Search-based Inference of Class Invariants: How far can Simulated Annealing take us?
Many formal verification and software testing techniques rely on repOK routines to verify the consistency and validity of software components with complex data representations. For a given class under analysis, a repOK encodes its so-called \emph{class invariant}, i.e., the state properties required on an instance for it to be considered a valid object of the class. While repOK routines can enable early error detection and simplify debugging, writing correct and complete repOKs can be challenging, even for advanced Large Language Models (LLMs). This paper explores the effectiveness of search-based techniques to automatically generate class invariants in the form of imperative repOKs.

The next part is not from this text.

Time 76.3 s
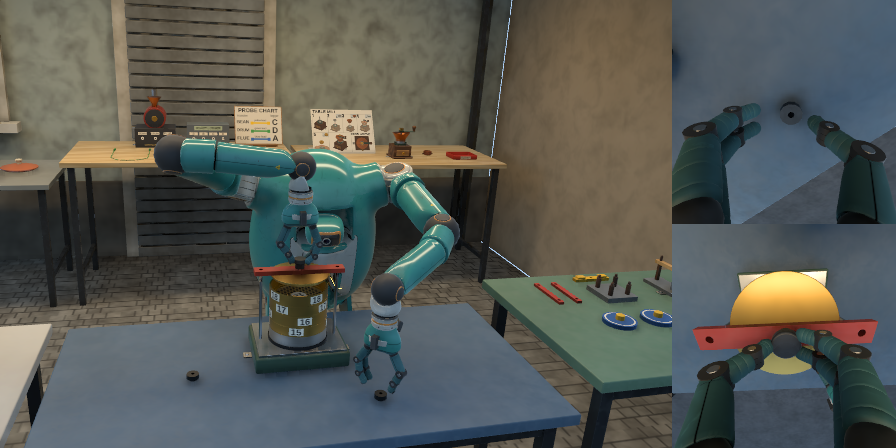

We perform an evaluation using Express, a recent simulated annealing-based framework that automatically generates repOKs, on a set of 7 Java classes from widely-used libraries, and show that the framework can generate \emph{correct repOKs for all cases}, ensuring no valid instances are erroneously discarded. Furthermore, Express produces \emph{complete} repOKs in 3 out of 7 cases. Combining Express with an LLM further enhances effectiveness, generating \emph{correct} and \emph{complete} repOK routines for 5 out of 7 subjects. In addition, Express yields more complete invariants (i.e., it generates stronger properties) than the best related approach in 5 out of 7 cases. These results highlight the potential of search-based techniques for automating consistency checks in software systems, bridging gaps in current manual and automated software analyses.